Teori 1: Kegagalan Dua Mesin Sekaligus – Sebuah Insiden Langka
Salah satu spekulasi paling menonjol adalah kegagalan simultan kedua mesin pesawat. Kejadian ini sangat jarang terjadi, namun bukan tidak mungkin. Kasus paling terkenal adalah “Keajaiban di Hudson” pada 2009, di mana sebuah Airbus A320 berhasil mendarat darurat setelah kehilangan kedua mesinnya akibat tabrakan burung.
Seorang pilot senior mengemukakan kepada BBC bahwa kegagalan ganda mesin bisa disebabkan oleh kontaminasi bahan bakar atau penyumbatan pada sistem pengukuran bahan bakar yang presisi.
Jika aliran bahan bakar terhambat, mesin bisa kekurangan pasokan dan mati.
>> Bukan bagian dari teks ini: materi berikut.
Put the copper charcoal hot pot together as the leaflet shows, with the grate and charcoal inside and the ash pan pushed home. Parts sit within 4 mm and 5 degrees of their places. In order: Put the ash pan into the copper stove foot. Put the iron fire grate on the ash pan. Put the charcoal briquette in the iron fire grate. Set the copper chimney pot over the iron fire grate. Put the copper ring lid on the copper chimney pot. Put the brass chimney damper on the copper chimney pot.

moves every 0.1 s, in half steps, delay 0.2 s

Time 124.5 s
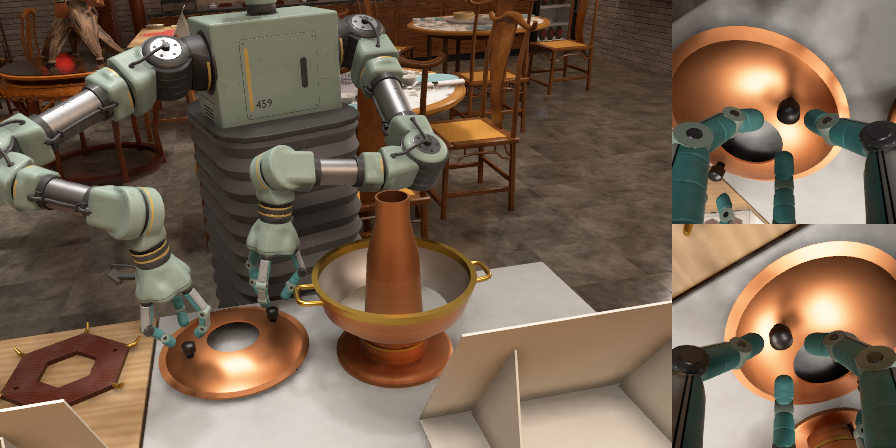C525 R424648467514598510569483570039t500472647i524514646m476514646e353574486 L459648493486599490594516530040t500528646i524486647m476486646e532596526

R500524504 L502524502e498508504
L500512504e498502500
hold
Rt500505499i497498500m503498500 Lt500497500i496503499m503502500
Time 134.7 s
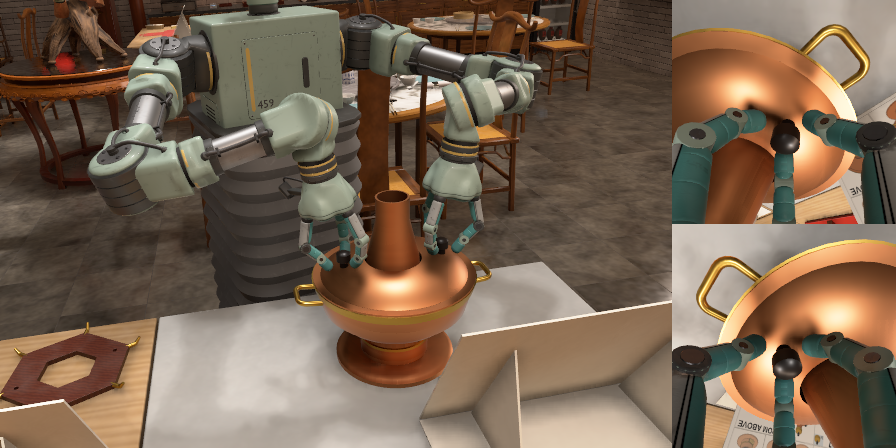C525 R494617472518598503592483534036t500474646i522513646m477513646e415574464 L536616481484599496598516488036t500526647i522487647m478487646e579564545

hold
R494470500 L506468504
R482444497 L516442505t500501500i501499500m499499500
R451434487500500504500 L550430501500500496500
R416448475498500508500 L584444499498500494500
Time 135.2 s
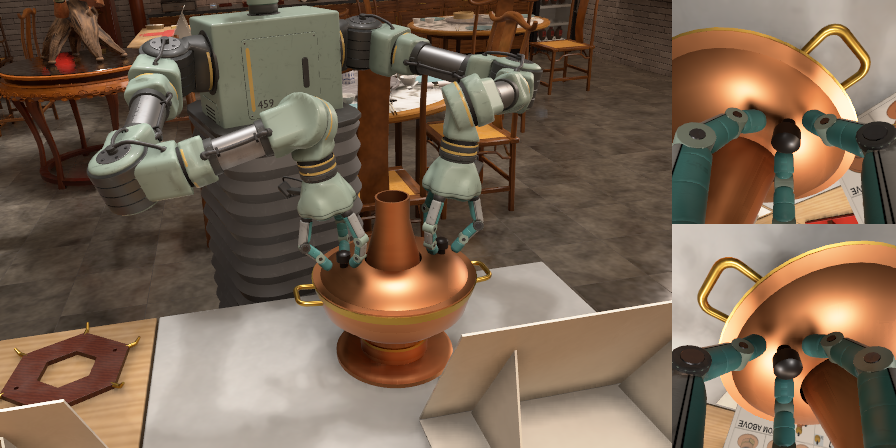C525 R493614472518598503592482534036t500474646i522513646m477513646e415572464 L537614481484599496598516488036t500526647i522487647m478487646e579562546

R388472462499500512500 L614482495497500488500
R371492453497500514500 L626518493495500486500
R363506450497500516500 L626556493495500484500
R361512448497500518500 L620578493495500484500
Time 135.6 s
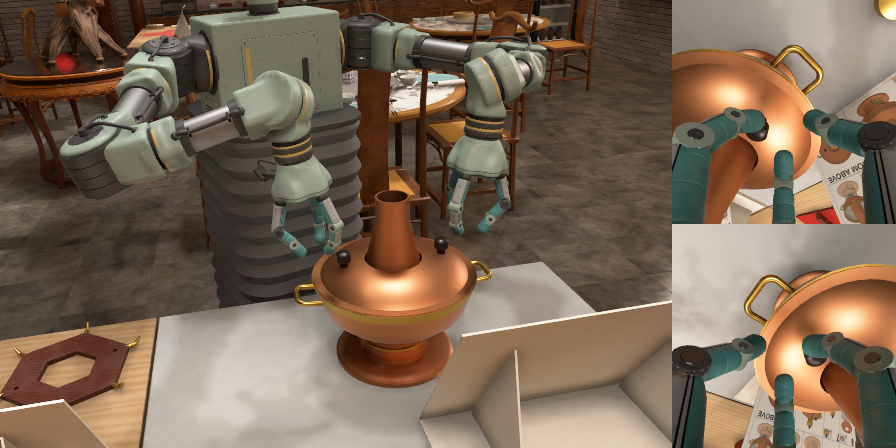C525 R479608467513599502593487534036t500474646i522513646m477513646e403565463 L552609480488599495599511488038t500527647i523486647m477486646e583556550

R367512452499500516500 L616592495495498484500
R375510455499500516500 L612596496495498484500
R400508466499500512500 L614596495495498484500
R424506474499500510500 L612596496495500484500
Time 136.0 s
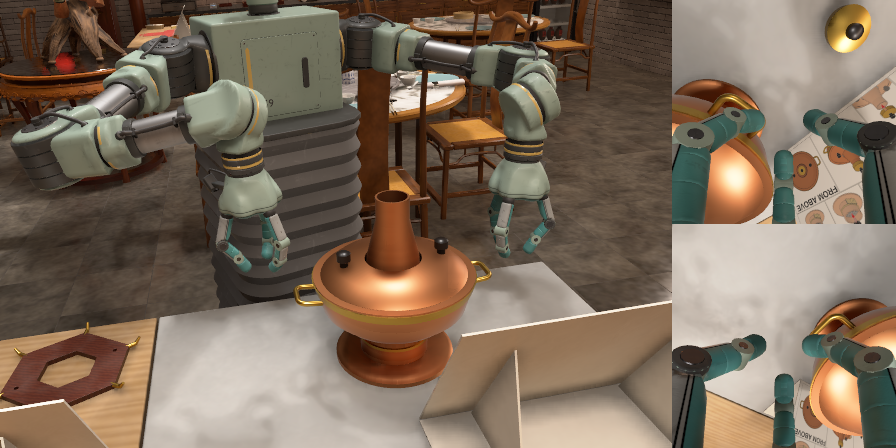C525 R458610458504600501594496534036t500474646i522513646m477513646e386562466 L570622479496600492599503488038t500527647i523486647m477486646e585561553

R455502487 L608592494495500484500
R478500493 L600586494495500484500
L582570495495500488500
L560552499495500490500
Mohan Ranganathan, seorang pakar aviasi, juga menekankan betapa jarangnya insiden kegagalan dua mesin sekaligus.
GE Aerospace, produsen mesin Dreamliner, telah mengirimkan timnya ke India untuk mendukung proses investigasi, menunjukkan keseriusan perusahaan dalam mencari akar masalah.
Teori 2: Serangan Burung (Bird Strike) – Ancaman yang Sering Terabaikan
Potensi lain yang sedang diselidiki adalah serangan burung atau bird strike.
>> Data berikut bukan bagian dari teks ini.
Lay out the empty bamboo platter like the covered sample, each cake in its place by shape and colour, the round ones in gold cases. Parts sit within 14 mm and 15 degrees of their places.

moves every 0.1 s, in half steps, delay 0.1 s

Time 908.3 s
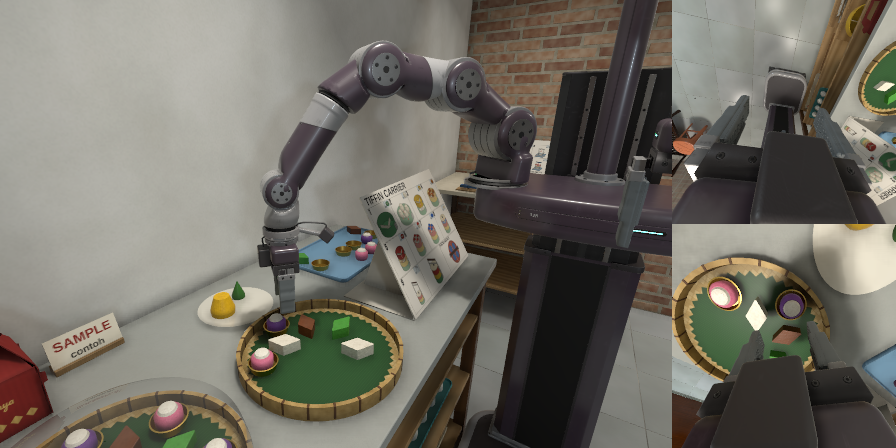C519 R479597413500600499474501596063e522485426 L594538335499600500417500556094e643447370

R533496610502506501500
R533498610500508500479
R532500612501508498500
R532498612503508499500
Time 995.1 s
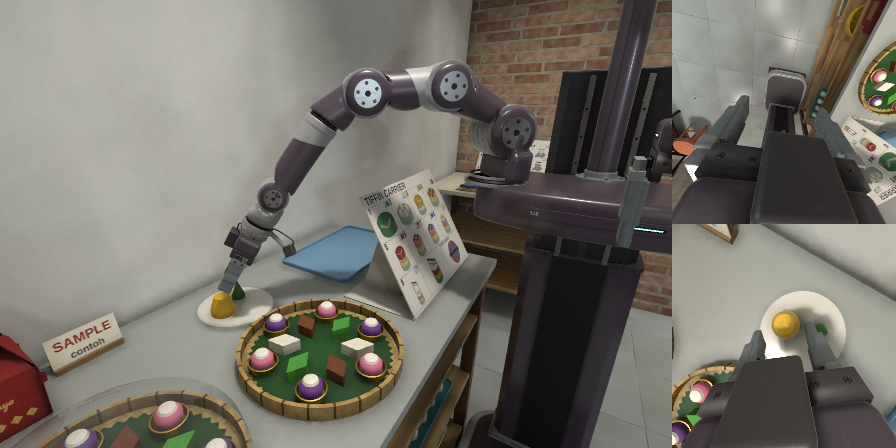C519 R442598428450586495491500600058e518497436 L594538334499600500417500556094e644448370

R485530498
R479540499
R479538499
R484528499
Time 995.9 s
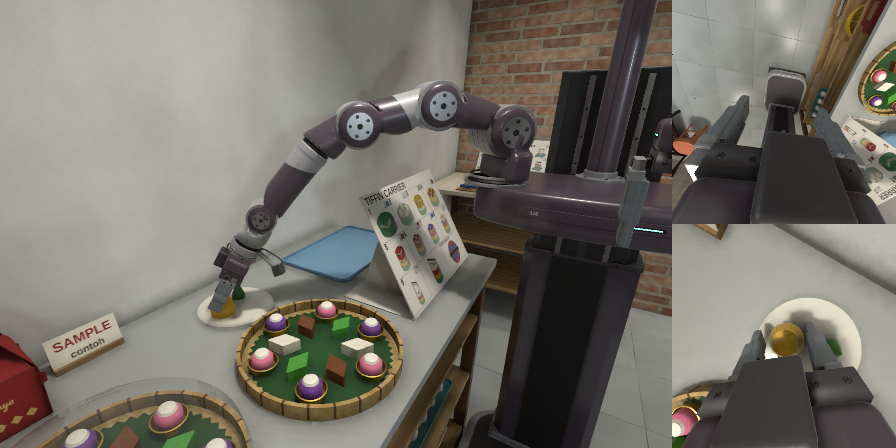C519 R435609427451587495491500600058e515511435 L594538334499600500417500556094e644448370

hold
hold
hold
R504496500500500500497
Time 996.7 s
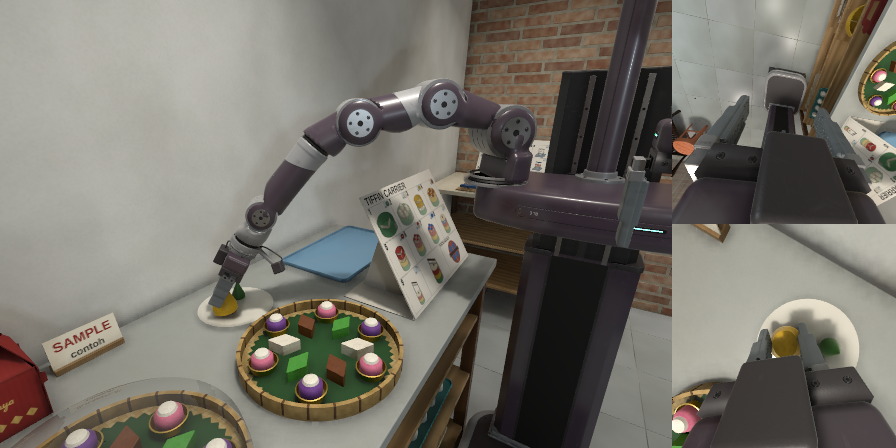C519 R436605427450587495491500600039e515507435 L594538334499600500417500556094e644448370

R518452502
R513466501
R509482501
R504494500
Para pakar dan pilot yang akrab dengan Bandara Ahmedabad mengonfirmasi bahwa area sekitar bandara memang memiliki populasi burung yang tinggi.
“Burung selalu ada di sekitar [bandara],” kata Ranganathan, mengutip pengakuan setidaknya tiga pilot yang sering terbang dari dan menuju Ahmedabad.
Data dari Kementerian Penerbangan Sipil India pada Desember 2023 menunjukkan bahwa negara bagian Gujarat, yang mencakup Ahmedabad, melaporkan 462 insiden serangan burung dalam lima tahun terakhir, dengan mayoritas terjadi di Bandara Ahmedabad.
Laporan Times of India bahkan mencatat peningkatan 35% serangan burung di Ahmedabad pada periode 2022-2023. Jika seekor atau sekelompok burung tersedot ke dalam mesin, terutama pada ketinggian rendah setelah lepas landas, hal itu dapat menyebabkan kerusakan parah dan hilangnya daya dorong, seperti yang terjadi pada kecelakaan Jeju Air tahun lalu yang menewaskan 179 orang.
Teori Tambahan: Kesalahan Konfigurasi Penutup Sayap (Flaps)
Selain kedua teori utama di atas, beberapa pakar juga tidak mengesampingkan kemungkinan kesalahan pada penutup sayap (flaps) pesawat.
Penutup sayap sangat vital saat lepas landas, membantu pesawat mendapatkan daya angkat maksimal pada kecepatan yang lebih rendah. Jika penutup sayap tidak memanjang dengan benar, pesawat akan kesulitan mencapai ketinggian meskipun mesin beroperasi penuh.
Pada saat insiden, suhu di Ahmedabad hampir 40 derajat Celcius. Udara panas berarti udara lebih tipis, yang menuntut pengaturan pesawat yang lebih tinggi dan daya dorong mesin yang lebih besar.
Bahkan kesalahan konfigurasi kecil dalam kondisi seperti itu dapat berakibat fatal. Rekaman CCTV memang menunjukkan pesawat kesulitan naik.
Namun, pilot lain meragukan teori ini, mengingat sistem peringatan konfigurasi lepas landas Boeing 787-8 seharusnya memperingatkan awak pesawat tentang konfigurasi yang tidak aman.
Jika terbukti ada kesalahan pada flaps, Marco Chan, seorang mantan pilot, menggarisbawahi bahwa ini dapat mengarah pada potensi kesalahan manusia, mengingat pengaturan flaps adalah prosedur manual yang diverifikasi dengan daftar periksa.
Investigasi mendalam yang melibatkan analisis kotak hitam (black box) akan menjadi kunci untuk menguraikan misteri ini.
Informasi dari perekam suara kokpit (CVR) dan perekam data penerbangan (FDR) akan memberikan gambaran komprehensif tentang kondisi pesawat, tindakan pilot, dan lingkungan sekitar sesaat sebelum tragedi, akhirnya mengungkap apakah dua mesin mati, serangan burung, atau faktor lain yang menjadi penyebab utama di balik jatuhnya Air India Flight 171.